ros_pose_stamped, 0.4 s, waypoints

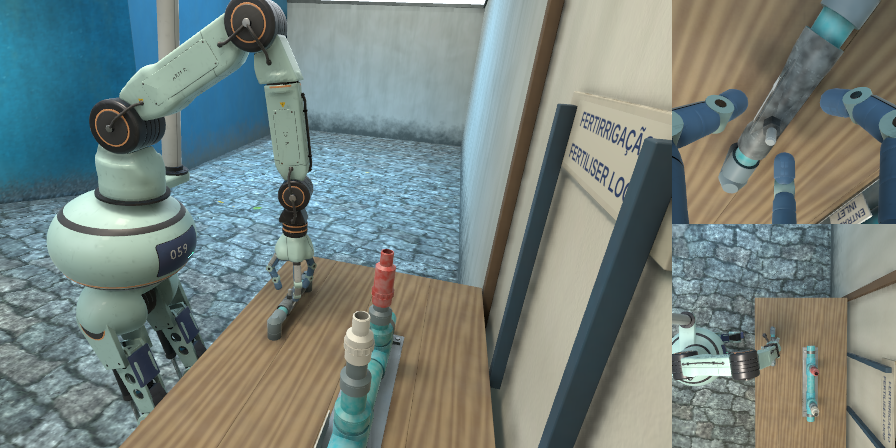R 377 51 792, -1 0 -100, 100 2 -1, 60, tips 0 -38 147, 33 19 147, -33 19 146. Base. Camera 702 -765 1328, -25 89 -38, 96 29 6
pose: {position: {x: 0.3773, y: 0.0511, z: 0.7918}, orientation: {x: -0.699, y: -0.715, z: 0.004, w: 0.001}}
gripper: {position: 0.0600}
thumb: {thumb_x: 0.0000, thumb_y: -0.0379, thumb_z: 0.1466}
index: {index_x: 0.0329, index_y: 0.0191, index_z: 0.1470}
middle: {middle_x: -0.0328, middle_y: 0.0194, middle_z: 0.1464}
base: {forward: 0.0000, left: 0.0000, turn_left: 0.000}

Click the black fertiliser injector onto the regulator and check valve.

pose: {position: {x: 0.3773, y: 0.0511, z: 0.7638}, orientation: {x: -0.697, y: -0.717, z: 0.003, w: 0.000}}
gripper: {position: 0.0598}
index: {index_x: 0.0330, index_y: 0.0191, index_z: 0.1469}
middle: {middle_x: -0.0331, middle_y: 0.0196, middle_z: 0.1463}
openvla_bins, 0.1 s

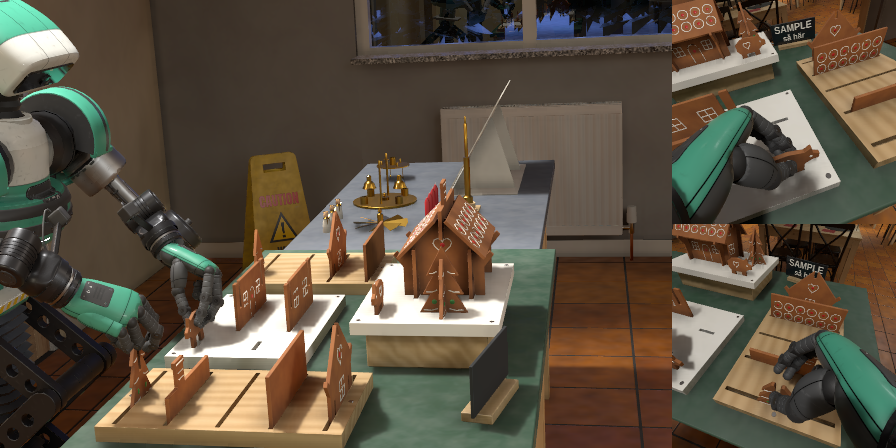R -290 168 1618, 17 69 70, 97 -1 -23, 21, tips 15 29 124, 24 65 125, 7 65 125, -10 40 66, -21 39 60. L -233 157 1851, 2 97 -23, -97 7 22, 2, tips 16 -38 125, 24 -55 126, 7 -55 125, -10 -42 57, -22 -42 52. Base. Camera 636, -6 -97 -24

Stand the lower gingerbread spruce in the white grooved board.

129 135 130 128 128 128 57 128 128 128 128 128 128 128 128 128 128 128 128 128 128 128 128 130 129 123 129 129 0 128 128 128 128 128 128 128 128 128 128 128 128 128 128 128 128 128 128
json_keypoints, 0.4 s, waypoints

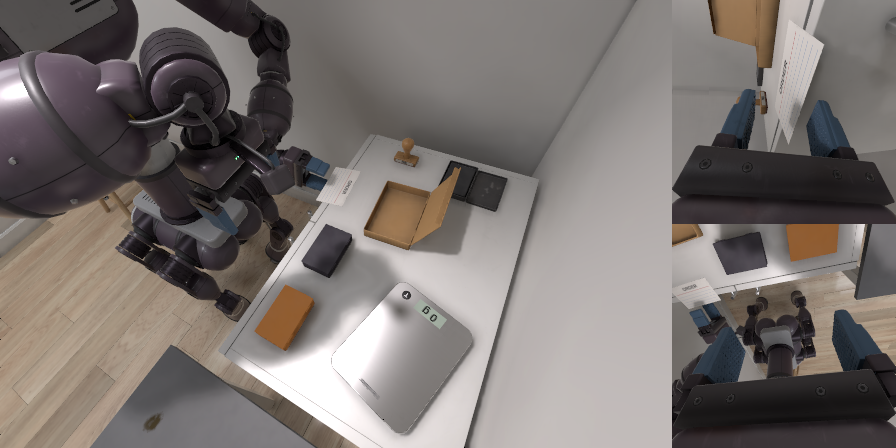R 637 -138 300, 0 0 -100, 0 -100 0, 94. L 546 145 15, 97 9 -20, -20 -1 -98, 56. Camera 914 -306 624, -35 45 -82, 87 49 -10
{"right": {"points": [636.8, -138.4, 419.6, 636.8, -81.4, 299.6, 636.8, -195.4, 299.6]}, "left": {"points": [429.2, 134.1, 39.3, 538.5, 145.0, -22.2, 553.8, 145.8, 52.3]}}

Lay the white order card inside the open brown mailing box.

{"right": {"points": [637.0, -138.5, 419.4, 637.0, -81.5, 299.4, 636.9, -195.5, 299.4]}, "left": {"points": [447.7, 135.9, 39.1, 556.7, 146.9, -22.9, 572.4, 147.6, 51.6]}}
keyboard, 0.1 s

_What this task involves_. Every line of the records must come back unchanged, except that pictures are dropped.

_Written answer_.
ros_pose_stamped, 0.4 s, waypoints

R 377 51 792, -1 0 -100, 100 2 -1, 60, tips 0 -38 147, 33 19 147, -33 19 146. Base. Camera 702 -765 1328, -25 89 -38, 96 29 6
pose: {position: {x: 0.3773, y: 0.0511, z: 0.7918}, orientation: {x: -0.699, y: -0.715, z: 0.004, w: 0.001}}
gripper: {position: 0.0600}
thumb: {thumb_x: 0.0000, thumb_y: -0.0379, thumb_z: 0.1466}
index: {index_x: 0.0329, index_y: 0.0191, index_z: 0.1470}
middle: {middle_x: -0.0328, middle_y: 0.0194, middle_z: 0.1464}
base: {forward: 0.0000, left: 0.0000, turn_left: 0.000}

Click the black fertiliser injector onto the regulator and check valve.

pose: {position: {x: 0.3773, y: 0.0511, z: 0.7638}, orientation: {x: -0.697, y: -0.717, z: 0.003, w: 0.000}}
gripper: {position: 0.0598}
index: {index_x: 0.0330, index_y: 0.0191, index_z: 0.1469}
middle: {middle_x: -0.0331, middle_y: 0.0196, middle_z: 0.1463}
openvla_bins, 0.1 s

R -290 168 1618, 17 69 70, 97 -1 -23, 21, tips 15 29 124, 24 65 125, 7 65 125, -10 40 66, -21 39 60. L -233 157 1851, 2 97 -23, -97 7 22, 2, tips 16 -38 125, 24 -55 126, 7 -55 125, -10 -42 57, -22 -42 52. Base. Camera 636, -6 -97 -24

Stand the lower gingerbread spruce in the white grooved board.

129 135 130 128 128 128 57 128 128 128 128 128 128 128 128 128 128 128 128 128 128 128 128 130 129 123 129 129 0 128 128 128 128 128 128 128 128 128 128 128 128 128 128 128 128 128 128
json_keypoints, 0.4 s, waypoints

R 637 -138 300, 0 0 -100, 0 -100 0, 94. L 546 145 15, 97 9 -20, -20 -1 -98, 56. Camera 914 -306 624, -35 45 -82, 87 49 -10
{"right": {"points": [636.8, -138.4, 419.6, 636.8, -81.4, 299.6, 636.8, -195.4, 299.6]}, "left": {"points": [429.2, 134.1, 39.3, 538.5, 145.0, -22.2, 553.8, 145.8, 52.3]}}

Lay the white order card inside the open brown mailing box.

{"right": {"points": [637.0, -138.5, 419.4, 637.0, -81.5, 299.4, 636.9, -195.5, 299.4]}, "left": {"points": [447.7, 135.9, 39.1, 556.7, 146.9, -22.9, 572.4, 147.6, 51.6]}}
keyboard, 0.1 s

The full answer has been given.